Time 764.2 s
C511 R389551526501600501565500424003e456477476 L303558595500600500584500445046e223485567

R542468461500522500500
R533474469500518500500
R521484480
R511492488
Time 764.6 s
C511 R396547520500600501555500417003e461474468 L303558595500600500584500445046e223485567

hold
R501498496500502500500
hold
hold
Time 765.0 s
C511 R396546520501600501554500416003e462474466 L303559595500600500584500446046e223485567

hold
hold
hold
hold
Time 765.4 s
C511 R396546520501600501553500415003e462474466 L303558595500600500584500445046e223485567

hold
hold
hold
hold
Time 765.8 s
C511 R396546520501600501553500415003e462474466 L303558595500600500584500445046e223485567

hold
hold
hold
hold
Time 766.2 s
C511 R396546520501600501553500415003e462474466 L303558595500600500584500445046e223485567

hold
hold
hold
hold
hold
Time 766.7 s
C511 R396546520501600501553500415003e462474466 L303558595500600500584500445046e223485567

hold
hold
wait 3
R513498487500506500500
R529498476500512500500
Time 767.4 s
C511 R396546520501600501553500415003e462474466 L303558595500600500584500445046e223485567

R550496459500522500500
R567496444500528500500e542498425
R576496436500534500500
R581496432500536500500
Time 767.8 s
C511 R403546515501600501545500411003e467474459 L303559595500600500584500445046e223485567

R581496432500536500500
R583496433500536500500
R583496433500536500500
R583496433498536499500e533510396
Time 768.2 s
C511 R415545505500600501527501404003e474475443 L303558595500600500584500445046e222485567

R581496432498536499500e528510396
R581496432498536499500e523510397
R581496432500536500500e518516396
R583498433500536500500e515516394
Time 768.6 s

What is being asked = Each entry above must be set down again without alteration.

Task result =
Time 764.2 s
C511 R389551526501600501565500424003e456477476 L303558595500600500584500445046e223485567

R542468461500522500500
R533474469500518500500
R521484480
R511492488
Time 764.6 s
C511 R396547520500600501555500417003e461474468 L303558595500600500584500445046e223485567

hold
R501498496500502500500
hold
hold
Time 765.0 s
C511 R396546520501600501554500416003e462474466 L303559595500600500584500446046e223485567

hold
hold
hold
hold
Time 765.4 s
C511 R396546520501600501553500415003e462474466 L303558595500600500584500445046e223485567

hold
hold
hold
hold
Time 765.8 s
C511 R396546520501600501553500415003e462474466 L303558595500600500584500445046e223485567

hold
hold
hold
hold
Time 766.2 s
C511 R396546520501600501553500415003e462474466 L303558595500600500584500445046e223485567

hold
hold
hold
hold
hold
Time 766.7 s
C511 R396546520501600501553500415003e462474466 L303558595500600500584500445046e223485567

hold
hold
wait 3
R513498487500506500500
R529498476500512500500
Time 767.4 s
C511 R396546520501600501553500415003e462474466 L303558595500600500584500445046e223485567

R550496459500522500500
R567496444500528500500e542498425
R576496436500534500500
R581496432500536500500
Time 767.8 s
C511 R403546515501600501545500411003e467474459 L303559595500600500584500445046e223485567

R581496432500536500500
R583496433500536500500
R583496433500536500500
R583496433498536499500e533510396
Time 768.2 s
C511 R415545505500600501527501404003e474475443 L303558595500600500584500445046e222485567

R581496432498536499500e528510396
R581496432498536499500e523510397
R581496432500536500500e518516396
R583498433500536500500e515516394
Time 768.6 s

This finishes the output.